The Bible is very repetitive with the first one. How do we show love for God? We keep his commands. “This is love for God: to keep his commands. And his commands are not burdensome…” (1 John 5:3). A husband and wife express their love for each other with words. But blessed is the marriage in which that love is carried out through acts of service for each other. Love is not just spoken, but shown. In the same way, it is one thing to say we love God – anyone can do that. But holy living shows it. 

And what we’re doing in that same process is also serving our neighbor. You are protecting their marriage. You are keeping your word to them. In contrast to a fly-off-the-handle world, you show them patient kindness that keeps anger in check. You are doing for them exactly what Jesus encouraged previously in his sermon: making their world better and brighter as you are salt and light in your holy living.

Will your neighbor always acknowledge it? Not necessarily. Will she always appreciate it? Don’t count on it. Will your neighbor become a believer through your holy living? Never through that on its own, although it very well might provide the first step in that process. 

Finally – it feels good to live holy lives! Think of the alternative. When is the last time that you were well aware of a sin that you had just committed? None of us has to go way back on the mental surveillance tapes. I want you to remember how you felt when you reflected on your sin. I believe I know the answer. Not great. That may be an understatement. And don’t mix up the sin itself with the guilt over that sin I’m referring to. Even if the sin itself may have felt good at the time, when you become acutely aware of it, it doesn’t feel good.
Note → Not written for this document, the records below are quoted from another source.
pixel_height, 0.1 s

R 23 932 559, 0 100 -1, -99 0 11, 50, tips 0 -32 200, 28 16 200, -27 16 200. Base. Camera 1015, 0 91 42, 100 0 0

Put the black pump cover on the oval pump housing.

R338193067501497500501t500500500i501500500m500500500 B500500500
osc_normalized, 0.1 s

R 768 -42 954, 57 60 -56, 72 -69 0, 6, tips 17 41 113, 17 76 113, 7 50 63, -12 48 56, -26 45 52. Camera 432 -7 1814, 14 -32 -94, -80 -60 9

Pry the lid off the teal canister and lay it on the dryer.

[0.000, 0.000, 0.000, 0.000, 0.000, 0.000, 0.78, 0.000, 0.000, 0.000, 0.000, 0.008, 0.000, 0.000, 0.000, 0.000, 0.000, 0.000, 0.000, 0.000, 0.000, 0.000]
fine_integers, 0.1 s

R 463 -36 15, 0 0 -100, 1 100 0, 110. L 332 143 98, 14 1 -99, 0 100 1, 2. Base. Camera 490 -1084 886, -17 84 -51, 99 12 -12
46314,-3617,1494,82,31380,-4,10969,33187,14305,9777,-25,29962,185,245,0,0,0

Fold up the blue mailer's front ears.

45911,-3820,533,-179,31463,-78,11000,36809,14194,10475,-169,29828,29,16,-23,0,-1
But you know what does feel good? Doing the right thing. I don’t know if we give as much attention to this as we ought to. If feels good to do the right thing. And we don’t need to feel bad about feeling good! That’s OK – in fact, it’s one of the blessings attached to doing the right thing – it feels good. Consider how the psalms speak of it again and again. The pictures associated with righteousness and doing the right thing are pleasant pictures, pleasing feelings – it feels good!

Too often when we set out to do the right thing, what derails us is that we zero in on every single time we fail. We let the failures crowd out the successes. We hardly ever celebrate the successes, because we linger in the guilt too long to remember them! Live holy lives because it feels good to do the right thing.

Live holy lives. Jesus kept his own commands so that you could. So do it. And love doing it. And love God and your neighbor in the process.